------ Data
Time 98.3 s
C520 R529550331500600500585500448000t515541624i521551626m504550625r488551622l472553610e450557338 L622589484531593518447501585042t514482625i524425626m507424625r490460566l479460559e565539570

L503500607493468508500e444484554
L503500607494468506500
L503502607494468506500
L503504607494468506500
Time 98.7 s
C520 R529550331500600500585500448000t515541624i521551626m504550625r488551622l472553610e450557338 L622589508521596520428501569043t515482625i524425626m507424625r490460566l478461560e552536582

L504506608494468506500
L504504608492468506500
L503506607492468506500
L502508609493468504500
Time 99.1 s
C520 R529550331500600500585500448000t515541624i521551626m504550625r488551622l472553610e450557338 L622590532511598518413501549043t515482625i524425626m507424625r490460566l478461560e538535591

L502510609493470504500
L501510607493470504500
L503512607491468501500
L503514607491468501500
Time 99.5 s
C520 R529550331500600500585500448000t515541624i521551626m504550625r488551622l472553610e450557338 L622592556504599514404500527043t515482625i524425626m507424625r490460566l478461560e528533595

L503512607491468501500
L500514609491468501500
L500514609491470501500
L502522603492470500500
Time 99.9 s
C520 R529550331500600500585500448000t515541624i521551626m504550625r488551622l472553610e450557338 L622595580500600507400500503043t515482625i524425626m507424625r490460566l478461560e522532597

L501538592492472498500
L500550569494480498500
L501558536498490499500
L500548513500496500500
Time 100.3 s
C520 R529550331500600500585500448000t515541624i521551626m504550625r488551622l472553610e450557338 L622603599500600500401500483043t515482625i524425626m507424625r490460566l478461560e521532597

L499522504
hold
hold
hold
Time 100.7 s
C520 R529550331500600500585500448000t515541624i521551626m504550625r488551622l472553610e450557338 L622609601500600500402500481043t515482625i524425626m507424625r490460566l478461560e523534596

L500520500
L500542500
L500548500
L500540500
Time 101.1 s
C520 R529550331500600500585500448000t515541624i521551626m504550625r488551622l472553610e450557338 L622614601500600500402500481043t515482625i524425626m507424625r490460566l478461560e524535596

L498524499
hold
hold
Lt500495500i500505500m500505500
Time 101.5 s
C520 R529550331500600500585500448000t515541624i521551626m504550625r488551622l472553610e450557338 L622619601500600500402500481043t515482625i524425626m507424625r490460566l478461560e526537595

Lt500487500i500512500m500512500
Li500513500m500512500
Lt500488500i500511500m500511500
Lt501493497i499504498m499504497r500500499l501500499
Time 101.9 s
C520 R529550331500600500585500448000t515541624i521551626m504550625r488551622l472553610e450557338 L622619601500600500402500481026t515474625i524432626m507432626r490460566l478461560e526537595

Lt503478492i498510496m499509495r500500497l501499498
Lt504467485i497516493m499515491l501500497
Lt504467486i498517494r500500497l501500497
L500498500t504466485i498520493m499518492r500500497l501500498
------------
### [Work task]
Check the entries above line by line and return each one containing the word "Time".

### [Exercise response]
Time 98.3 s
Time 98.7 s
Time 99.1 s
Time 99.5 s
Time 99.9 s
Time 100.3 s
Time 100.7 s
Time 101.1 s
Time 101.5 s
Time 101.9 s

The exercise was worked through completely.